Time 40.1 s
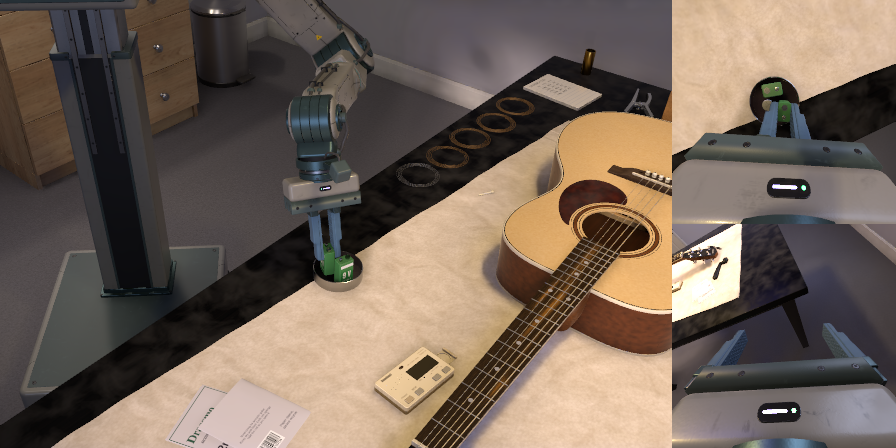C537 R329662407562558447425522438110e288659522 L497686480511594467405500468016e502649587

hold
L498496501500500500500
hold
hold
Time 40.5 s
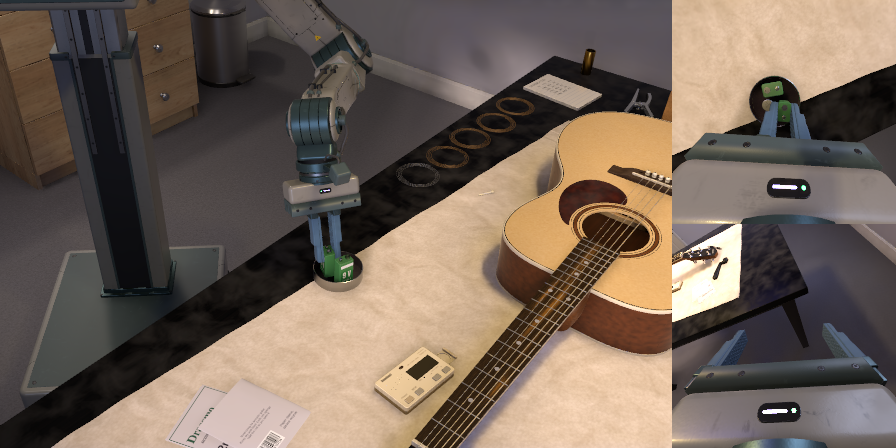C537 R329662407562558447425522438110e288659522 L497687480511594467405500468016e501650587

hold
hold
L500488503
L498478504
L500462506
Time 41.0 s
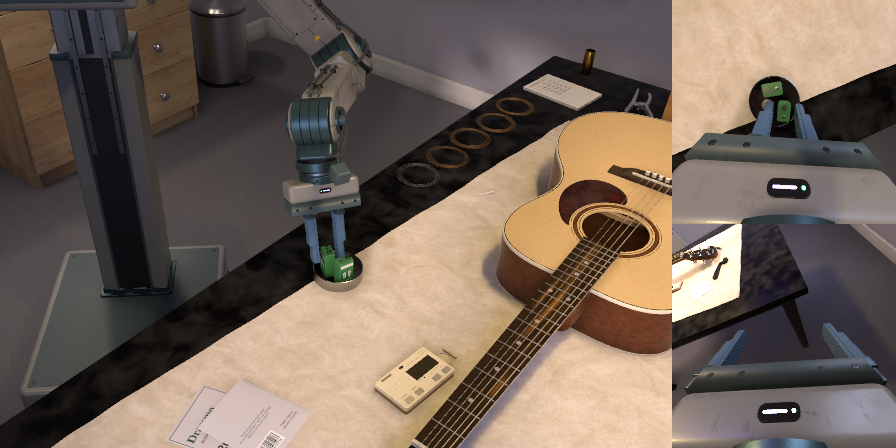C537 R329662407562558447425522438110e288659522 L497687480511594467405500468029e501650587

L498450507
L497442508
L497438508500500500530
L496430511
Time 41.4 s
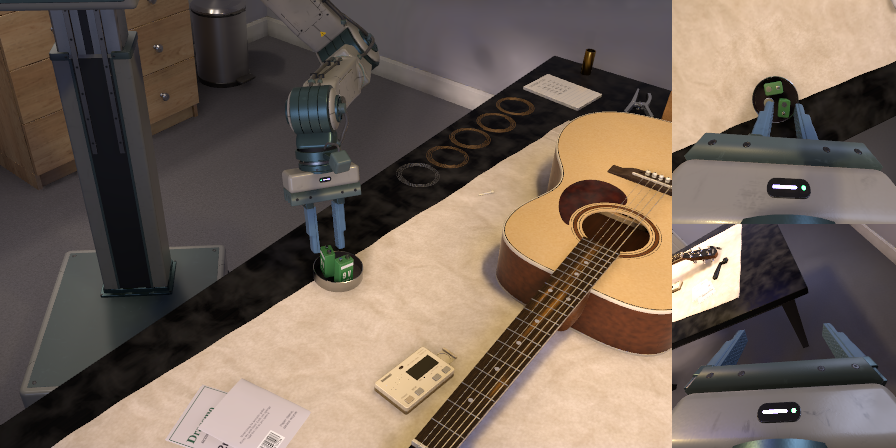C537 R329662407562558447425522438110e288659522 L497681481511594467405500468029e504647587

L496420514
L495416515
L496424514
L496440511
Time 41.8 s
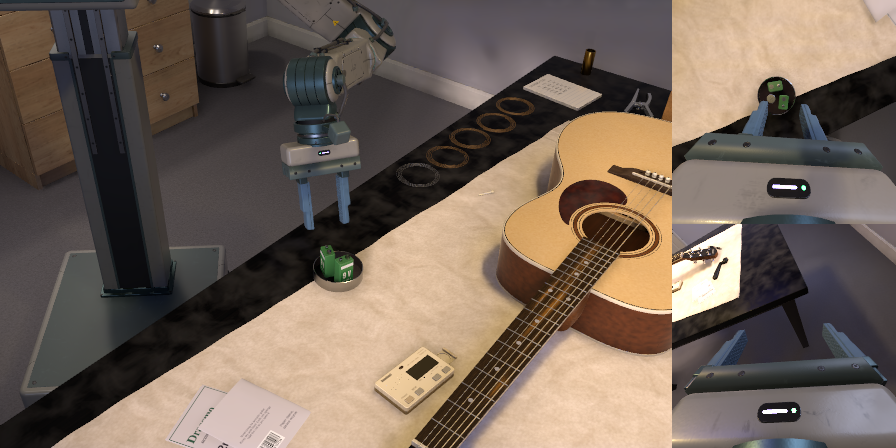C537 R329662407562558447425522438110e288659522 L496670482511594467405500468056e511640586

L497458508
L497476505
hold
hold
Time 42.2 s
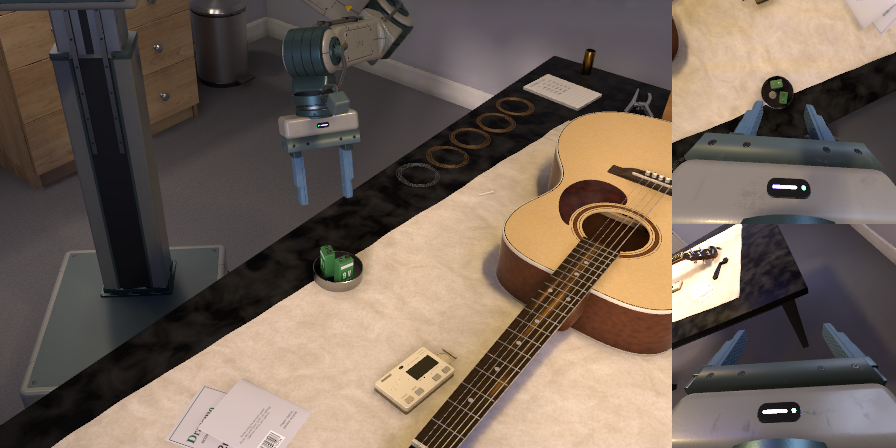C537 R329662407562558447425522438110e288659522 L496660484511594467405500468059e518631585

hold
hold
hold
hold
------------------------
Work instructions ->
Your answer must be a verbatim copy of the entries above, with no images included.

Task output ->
Time 40.1 s
C537 R329662407562558447425522438110e288659522 L497686480511594467405500468016e502649587

hold
L498496501500500500500
hold
hold
Time 40.5 s
C537 R329662407562558447425522438110e288659522 L497687480511594467405500468016e501650587

hold
hold
L500488503
L498478504
L500462506
Time 41.0 s
C537 R329662407562558447425522438110e288659522 L497687480511594467405500468029e501650587

L498450507
L497442508
L497438508500500500530
L496430511
Time 41.4 s
C537 R329662407562558447425522438110e288659522 L497681481511594467405500468029e504647587

L496420514
L495416515
L496424514
L496440511
Time 41.8 s
C537 R329662407562558447425522438110e288659522 L496670482511594467405500468056e511640586

L497458508
L497476505
hold
hold
Time 42.2 s
C537 R329662407562558447425522438110e288659522 L496660484511594467405500468059e518631585

hold
hold
hold
hold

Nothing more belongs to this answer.